Maria est une jeune et jolie norvégienne qui vient d’intégrer une fac à Bergen pour y étudier les beaux-arts. Avec une amie de lycée retrouvée à la rentrée, elle partage un appartement et un petit boulot dans une boutique de linge de maison. Tout pour commencer une belle année universitaire !

Sauf que Maria est dépressive, de ces déprimes qui saisissent les adolescents sans que les causes en soient clairement identifiées, et qui laissent l’entourage perplexe et démuni.
Les premières planches nous la présentent chez sa psy. En réponse à son désespoir, elle lui suggère de mener une vie saine et de faire un peu de sport : « Un esprit sain dans un corps sain ».

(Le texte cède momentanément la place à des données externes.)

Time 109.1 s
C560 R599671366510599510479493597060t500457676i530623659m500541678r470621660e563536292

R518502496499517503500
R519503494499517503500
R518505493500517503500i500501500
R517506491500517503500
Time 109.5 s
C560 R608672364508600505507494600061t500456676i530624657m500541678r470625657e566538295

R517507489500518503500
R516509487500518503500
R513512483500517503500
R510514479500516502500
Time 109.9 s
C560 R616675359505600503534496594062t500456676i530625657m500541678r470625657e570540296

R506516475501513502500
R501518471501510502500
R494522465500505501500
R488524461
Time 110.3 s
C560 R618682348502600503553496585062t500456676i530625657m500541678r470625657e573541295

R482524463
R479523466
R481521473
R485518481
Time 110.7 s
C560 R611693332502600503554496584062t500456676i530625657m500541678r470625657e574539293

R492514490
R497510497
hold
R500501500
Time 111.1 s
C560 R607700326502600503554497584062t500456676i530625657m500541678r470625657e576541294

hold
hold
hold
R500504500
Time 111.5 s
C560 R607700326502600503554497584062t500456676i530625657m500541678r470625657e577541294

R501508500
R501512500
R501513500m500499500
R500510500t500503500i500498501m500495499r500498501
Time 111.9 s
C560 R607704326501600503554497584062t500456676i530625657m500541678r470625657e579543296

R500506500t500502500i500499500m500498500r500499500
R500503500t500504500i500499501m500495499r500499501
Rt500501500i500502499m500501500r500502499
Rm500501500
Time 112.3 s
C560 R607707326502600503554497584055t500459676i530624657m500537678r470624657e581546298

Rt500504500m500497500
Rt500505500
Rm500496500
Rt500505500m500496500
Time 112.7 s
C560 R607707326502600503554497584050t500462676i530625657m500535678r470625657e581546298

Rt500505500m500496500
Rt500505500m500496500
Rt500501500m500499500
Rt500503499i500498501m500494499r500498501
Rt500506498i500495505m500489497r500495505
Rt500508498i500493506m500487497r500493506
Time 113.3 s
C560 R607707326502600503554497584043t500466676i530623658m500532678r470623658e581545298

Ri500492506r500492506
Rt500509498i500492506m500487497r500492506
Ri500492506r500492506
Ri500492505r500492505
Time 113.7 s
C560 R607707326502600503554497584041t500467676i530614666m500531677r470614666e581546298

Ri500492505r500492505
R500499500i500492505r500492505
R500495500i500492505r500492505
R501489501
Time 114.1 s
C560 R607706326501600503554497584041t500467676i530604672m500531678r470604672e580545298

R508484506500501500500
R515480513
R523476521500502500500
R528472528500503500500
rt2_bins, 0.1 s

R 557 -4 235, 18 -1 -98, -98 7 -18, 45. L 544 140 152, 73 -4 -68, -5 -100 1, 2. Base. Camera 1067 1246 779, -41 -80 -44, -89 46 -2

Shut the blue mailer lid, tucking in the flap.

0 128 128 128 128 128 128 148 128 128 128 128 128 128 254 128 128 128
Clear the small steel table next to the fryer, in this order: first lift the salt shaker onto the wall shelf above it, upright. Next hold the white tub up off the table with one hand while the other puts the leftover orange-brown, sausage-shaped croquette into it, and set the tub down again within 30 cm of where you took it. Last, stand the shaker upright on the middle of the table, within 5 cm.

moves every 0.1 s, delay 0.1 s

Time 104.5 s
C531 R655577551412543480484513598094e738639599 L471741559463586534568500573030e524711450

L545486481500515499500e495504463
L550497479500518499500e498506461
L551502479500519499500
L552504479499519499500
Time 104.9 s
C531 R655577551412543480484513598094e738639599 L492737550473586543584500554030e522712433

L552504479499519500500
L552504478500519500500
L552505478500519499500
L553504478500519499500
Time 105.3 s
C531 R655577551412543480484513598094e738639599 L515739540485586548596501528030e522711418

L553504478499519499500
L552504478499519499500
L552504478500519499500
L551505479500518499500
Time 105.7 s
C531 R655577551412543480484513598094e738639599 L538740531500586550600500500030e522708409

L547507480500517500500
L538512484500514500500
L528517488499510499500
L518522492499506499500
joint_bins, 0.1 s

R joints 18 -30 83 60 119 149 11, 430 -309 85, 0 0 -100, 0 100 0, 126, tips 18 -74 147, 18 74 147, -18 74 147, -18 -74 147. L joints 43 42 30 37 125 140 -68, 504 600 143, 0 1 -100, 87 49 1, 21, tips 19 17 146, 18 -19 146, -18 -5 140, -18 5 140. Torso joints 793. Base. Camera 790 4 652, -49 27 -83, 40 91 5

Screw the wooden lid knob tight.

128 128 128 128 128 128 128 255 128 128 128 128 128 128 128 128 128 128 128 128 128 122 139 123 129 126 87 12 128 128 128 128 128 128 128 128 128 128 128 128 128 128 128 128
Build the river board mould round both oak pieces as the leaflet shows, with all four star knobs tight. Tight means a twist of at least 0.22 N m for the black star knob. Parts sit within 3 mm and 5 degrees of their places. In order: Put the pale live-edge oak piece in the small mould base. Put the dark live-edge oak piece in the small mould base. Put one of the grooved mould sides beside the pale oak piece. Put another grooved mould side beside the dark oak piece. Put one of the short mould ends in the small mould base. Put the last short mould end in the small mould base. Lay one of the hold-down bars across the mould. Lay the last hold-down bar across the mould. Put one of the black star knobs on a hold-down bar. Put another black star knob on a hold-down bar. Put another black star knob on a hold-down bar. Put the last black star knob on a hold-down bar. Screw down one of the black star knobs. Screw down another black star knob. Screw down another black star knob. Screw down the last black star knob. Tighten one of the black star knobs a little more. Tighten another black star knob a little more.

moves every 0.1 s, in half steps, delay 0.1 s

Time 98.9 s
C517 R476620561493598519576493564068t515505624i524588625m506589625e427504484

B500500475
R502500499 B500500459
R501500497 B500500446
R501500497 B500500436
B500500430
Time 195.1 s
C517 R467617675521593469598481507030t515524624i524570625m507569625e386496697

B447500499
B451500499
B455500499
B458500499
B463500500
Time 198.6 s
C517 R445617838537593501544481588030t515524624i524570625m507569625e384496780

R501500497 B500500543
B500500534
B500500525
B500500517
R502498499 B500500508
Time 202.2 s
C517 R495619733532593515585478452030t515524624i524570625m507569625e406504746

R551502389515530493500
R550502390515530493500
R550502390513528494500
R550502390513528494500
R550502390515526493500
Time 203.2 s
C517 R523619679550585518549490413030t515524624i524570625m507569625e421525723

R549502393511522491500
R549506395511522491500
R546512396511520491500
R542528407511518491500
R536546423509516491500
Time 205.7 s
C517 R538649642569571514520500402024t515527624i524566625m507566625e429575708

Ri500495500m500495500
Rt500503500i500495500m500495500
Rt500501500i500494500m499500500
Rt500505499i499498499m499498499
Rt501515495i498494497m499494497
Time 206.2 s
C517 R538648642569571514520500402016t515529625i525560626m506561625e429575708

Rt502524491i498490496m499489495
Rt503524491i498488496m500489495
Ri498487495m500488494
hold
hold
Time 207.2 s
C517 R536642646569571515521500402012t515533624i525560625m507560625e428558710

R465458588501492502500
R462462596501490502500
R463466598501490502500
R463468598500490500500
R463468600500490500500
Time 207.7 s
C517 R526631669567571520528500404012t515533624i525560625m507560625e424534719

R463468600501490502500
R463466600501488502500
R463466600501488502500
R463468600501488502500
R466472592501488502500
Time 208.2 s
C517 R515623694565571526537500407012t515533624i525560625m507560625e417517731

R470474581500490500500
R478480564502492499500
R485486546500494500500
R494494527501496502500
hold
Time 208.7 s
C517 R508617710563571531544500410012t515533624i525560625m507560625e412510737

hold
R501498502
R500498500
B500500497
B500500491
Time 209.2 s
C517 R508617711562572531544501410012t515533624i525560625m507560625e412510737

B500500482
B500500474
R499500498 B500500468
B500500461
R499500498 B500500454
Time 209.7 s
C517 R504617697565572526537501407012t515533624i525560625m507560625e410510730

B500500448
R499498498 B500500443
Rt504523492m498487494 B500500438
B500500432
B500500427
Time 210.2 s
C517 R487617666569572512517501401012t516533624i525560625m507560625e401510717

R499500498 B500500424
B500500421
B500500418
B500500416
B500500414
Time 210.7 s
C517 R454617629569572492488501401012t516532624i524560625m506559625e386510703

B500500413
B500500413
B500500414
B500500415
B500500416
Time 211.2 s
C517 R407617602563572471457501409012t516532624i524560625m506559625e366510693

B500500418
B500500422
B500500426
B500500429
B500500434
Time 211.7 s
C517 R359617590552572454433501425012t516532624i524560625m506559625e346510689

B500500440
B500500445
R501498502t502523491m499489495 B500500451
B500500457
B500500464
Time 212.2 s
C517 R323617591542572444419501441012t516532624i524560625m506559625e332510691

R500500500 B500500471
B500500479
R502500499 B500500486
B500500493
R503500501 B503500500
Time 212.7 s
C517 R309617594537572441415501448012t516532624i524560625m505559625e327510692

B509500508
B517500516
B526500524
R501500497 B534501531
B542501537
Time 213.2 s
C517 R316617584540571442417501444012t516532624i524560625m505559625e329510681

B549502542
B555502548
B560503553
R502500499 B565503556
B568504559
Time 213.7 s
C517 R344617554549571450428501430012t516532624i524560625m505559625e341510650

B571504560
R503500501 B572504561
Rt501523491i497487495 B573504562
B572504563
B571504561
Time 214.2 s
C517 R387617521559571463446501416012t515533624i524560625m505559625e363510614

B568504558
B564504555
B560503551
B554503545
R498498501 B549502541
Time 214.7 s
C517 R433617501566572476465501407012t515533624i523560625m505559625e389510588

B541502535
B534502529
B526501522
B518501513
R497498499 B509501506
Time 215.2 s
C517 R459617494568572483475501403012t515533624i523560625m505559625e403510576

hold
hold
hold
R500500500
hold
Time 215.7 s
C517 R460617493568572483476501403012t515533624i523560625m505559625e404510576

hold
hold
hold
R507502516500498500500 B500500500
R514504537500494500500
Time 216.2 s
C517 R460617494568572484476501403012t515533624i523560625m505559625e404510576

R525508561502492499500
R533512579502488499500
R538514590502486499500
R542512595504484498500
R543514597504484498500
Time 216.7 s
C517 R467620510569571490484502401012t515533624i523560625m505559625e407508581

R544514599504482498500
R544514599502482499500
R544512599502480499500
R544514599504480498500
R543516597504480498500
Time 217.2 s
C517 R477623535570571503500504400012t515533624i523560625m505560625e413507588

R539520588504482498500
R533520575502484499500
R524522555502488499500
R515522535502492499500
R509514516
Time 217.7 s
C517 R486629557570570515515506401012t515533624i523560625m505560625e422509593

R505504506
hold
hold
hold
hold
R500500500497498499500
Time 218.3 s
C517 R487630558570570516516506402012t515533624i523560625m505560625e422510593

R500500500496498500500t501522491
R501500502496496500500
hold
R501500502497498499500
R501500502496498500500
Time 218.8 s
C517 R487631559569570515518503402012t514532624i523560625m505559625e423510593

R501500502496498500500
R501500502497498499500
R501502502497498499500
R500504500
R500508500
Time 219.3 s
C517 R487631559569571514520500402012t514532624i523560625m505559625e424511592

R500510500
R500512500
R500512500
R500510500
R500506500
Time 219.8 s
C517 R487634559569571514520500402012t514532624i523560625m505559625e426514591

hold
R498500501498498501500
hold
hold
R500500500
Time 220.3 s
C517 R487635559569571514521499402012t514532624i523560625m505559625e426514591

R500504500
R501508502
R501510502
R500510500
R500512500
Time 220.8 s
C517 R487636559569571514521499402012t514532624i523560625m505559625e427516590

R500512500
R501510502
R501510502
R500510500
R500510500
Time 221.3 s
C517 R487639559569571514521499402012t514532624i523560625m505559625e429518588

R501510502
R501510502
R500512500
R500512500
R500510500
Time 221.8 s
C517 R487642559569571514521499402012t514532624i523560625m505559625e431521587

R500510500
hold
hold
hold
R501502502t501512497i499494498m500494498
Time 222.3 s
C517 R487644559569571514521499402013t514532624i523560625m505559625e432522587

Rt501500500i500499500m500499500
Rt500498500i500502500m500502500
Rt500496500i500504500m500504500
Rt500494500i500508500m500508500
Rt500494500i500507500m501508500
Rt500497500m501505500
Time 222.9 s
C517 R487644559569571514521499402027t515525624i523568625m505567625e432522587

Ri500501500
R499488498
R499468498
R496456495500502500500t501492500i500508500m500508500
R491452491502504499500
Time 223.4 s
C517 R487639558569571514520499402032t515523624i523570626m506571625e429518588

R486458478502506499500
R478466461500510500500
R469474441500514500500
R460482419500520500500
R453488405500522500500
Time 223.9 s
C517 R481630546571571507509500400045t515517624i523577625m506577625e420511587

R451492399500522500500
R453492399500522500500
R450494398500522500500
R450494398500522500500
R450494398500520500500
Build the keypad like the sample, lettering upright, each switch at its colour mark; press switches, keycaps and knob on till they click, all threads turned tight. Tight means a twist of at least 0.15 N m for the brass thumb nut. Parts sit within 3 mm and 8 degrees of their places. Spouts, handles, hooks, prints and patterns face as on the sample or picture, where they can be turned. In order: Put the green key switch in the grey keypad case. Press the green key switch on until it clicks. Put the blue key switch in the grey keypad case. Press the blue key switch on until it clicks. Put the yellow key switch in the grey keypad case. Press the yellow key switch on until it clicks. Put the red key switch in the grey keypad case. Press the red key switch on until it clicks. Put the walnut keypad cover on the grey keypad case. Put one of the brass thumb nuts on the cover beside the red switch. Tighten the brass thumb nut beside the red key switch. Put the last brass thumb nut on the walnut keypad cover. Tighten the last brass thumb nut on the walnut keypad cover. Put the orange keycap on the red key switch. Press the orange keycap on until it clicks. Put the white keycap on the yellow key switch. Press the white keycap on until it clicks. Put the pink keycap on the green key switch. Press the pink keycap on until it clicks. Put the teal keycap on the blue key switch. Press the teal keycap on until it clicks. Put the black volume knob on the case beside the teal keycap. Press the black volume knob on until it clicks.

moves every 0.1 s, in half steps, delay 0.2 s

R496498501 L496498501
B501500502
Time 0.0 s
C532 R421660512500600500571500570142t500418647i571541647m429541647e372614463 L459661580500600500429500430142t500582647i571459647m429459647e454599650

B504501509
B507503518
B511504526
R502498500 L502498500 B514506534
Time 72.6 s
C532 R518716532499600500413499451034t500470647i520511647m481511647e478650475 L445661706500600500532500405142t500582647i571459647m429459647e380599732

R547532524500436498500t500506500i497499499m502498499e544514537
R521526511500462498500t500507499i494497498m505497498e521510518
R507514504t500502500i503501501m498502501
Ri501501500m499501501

Évidemment, le message passe mal pour Maria, qui tente de distraire son angoisse en acceptant des sorties en boîtes. L’étendue de sa détresse et pas mal d’alcool la poussent dans les bras de Petter, un garçon au cœur tendre qui croit avoir trouvé en elle la « femme de sa vie ».

Maria peine à se rendre à ses cours, à se présenter dans la boutique où elle travaille. L’énergie lui fait défaut pour rejoindre un petit groupe d’études. La vaisselle sale s’entasse dans son évier, le quotidien devient problématique.

Au fil du texte nous sommes entraînés dans la chute de Maria, qui se tend des pièges à elle-même, se retrouve dans des situations dégradantes, attente à sa santé, abîme sa réputation.
Dans cette descente aux enfers, son amie se trouve à ses côtés, constante et attentive, qui l’accompagne comme elle le peut, la conseille, la soutient.

Maria est touchante dans son abandon, sa difficulté à saisir ce qui lui arrive, ses tentatives de faire ce qu’il faut, en tombant à côté. L’amie, malgré ses maladresses, reste un repère fiable et de bonne volonté.
Ce pourrait être une triste histoire, si la dépression ne finissait par illustrer aussi une belle histoire d’amitié. De celles entières et généreuses qui, à cet âge, semblent indéfectibles.

À travers le récit de la dépression de Maria, c’est tout un pan de la vie adolescente qui se dévoile, avec ses excès, ses sentiments exacerbés, ses doutes aussi. Le mal-être de l’héroïne, que le lecteur finit par ressentir, nous parle de ces crises de jeunesse où la quête de soi expose à des épreuves pleines de risques.
L’ensemble des planches est sombre, en noir et blanc, parfois avec de larges lavis noirs. Il y a peu de texte, les échanges sont brefs, factuels émaillés d’expressions « jeunes ».
De cette grisaille, ressort le petit visage aux joues pleines, presque enfantin, de Maria, et celui long, pâle et sage de son amie Johanna. Les dessins, très expressifs et variant les plans, rendent bien le réalisme des situations.
Le texte se clôt sur deux photographies de jeunes filles dont on se dit qu’elles doivent avoir à faire avec celles du livre.
Nicole Cortesi-Grou


Anja Dahle Øverbye, née en 1981, vit à̀ Kongsberg. Après des études artistiques à l’Académie de Bergen (Norvège), elle a obtenu un diplôme en communication visuelle à l’UCA (University for the Creative Arts) en Angleterre. Elle a publié en Norvège un premier roman graphique : Sous le signe du grand chien en 2015, puis en Angleterre en 2017, et enfin en France en 2019. Bergen a été publié en 2018 en Norvège.